Bought a cryovac'ed butt (2 in package) last Friday, the 20th, from RD.  Should I go ahead and freeze if I was going to cook it on the 5th for the day after Easter?  Wasn't really thinking it was necessary but wanted to get the brain trusts opinion.  Roughly 16 days from original purchase to cook day. No recommended date to use by.
LBGE - Nov/'14
A Texan residing in Denver, CO.

Comments

  • jtcBoynton
    jtcBoynton Posts: 2,814
    GFS marks their cryovaced butts with sale by date one month after the packing date.
    Southeast Florida - LBGE
    In cooking, often we implement steps for which we have no explanations other than ‘that’s what everybody else does’ or ‘that’s what I have been told.’  Dare to think for yourself.
     
  • Eggerty
    Eggerty Posts: 220
    Much appreciated @jtcBoynton. I figured I would be ok and thought that beef could go a month.  Just wasn't sure about pork. 
    LBGE - Nov/'14
    A Texan residing in Denver, CO.
  • st¡ke
    st¡ke Posts: 276
    Pork is no more 'dangerous' than beef. Actually quite safe. 

    Issue with pork in cryova. Is that even very fresh it can smell of sulfur. Badly.  If so, rinse it well and let it air out. It should be fine. But it can be funky

    properly refrigerated, cryovac'd meat can actually age a couple months. Alton Brown goes 6-8 weeks with beef in cryovac. 
  • danv23
    danv23 Posts: 964
    edited March 2015
    Freeze them.  I'm never cooking fresh again, and i've cooked well over 100 fresh in my day.

    http://eggheadforum.com/discussion/1178213/frozen-cryovacked-butt-cook-help


    The DudeThis is a very complicated case, Maude. You know, a lotta ins, lotta outs, lotta what-have-you's. And, uh, lotta strands to keep in my head, man. Lotta strands in old Duder's head. Luckily I'm adhering to a pretty strict, uh, drug regimen to keep my mind, you know, limber.

    Walter SobchakNihilists! *uck me. I mean, say what you want about the tenets of National Socialism, Dude, at least it's an ethos. 

    Cumming, GA
    Eggs - XL, L, Small
    Gasser - Blaze 5 Burner
  • Eggerty
    Eggerty Posts: 220
    Wow the infamous @st¡ke. Thank you! Always enjoy reading your insights.

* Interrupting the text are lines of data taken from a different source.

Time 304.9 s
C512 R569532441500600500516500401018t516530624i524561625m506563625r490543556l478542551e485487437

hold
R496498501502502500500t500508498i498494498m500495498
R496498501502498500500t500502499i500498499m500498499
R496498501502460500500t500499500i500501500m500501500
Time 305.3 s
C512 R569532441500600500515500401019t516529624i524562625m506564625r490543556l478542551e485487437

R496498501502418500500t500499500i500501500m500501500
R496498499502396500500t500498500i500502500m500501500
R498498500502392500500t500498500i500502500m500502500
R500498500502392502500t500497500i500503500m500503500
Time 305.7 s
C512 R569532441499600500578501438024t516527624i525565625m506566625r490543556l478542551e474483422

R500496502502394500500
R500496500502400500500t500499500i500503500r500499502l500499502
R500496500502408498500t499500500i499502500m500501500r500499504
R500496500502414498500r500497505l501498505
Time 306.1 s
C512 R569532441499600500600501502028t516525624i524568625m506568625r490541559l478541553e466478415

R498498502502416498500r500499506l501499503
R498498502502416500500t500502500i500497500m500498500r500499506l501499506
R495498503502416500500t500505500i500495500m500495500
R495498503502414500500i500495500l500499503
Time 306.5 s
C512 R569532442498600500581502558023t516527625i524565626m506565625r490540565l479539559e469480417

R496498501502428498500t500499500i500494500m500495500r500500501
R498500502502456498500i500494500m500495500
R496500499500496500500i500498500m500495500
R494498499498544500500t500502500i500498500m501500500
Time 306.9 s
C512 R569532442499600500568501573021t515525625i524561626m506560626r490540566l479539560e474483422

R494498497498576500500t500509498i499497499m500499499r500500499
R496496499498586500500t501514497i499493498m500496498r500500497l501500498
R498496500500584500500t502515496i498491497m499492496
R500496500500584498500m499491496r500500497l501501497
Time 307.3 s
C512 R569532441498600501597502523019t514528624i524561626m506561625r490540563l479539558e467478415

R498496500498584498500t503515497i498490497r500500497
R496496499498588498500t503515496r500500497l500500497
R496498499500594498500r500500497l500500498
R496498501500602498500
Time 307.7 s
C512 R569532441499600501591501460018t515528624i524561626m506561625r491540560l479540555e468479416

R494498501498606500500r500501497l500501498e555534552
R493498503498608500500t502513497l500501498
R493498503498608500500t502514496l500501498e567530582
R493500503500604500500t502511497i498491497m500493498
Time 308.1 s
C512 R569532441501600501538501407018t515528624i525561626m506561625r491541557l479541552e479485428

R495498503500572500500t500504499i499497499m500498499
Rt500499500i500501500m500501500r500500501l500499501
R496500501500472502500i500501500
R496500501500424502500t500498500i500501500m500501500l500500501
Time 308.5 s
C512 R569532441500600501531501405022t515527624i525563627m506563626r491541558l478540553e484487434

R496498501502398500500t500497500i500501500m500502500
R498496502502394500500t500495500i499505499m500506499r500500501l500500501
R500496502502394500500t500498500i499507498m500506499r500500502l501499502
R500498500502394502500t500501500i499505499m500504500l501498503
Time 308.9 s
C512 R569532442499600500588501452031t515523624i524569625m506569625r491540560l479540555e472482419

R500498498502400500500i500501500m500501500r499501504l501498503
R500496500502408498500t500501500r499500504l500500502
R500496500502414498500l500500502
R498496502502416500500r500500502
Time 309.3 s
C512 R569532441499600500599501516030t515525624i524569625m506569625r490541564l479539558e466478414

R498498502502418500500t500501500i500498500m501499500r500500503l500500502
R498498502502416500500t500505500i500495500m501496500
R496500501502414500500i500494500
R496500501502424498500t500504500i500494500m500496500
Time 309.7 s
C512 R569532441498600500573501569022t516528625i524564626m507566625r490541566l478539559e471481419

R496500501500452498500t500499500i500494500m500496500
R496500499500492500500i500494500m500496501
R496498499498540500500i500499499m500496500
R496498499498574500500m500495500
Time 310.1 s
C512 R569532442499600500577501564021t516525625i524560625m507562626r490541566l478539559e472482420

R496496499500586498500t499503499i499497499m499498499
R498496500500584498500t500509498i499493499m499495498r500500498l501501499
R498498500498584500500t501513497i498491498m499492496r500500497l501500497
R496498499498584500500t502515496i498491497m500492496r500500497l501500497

    Interesting @danv23. I remember this thread now. That bark looks awesome.

    So cooking from frozen, what do you project as the additional time in cooking vs. from thawed?
    LBGE - Nov/'14
    A Texan residing in Denver, CO.
  • danv23
    danv23 Posts: 964
    edited March 2015
    @ 230 it took approx four hours to get the internal to 35 degrees.  Check the thread.  I did mention the times throughout.  Total was 26 hours, but i did kick the heat up to 275 there for at least 4-5 hours.  One thing to watch for, if you cook high in the dome (AR), the lid might not close (cooked on my Large).  Mine didn't at first which made me freak out (not sure why), but after a few turns of the meat the lid closed.  My solution to that would be, if they don't fit, to use the plate setter/grid setup.  They will fit no problem at the Rutland level.  Then you can change the setup after they become pliable at the 4 hour mark.  I think to reduce the cook time you just go with 250.  Seriously, I am not ever going to cook from fresh again.

    The DudeThis is a very complicated case, Maude. You know, a lotta ins, lotta outs, lotta what-have-you's. And, uh, lotta strands to keep in my head, man. Lotta strands in old Duder's head. Luckily I'm adhering to a pretty strict, uh, drug regimen to keep my mind, you know, limber.

    Walter SobchakNihilists! *uck me. I mean, say what you want about the tenets of National Socialism, Dude, at least it's an ethos.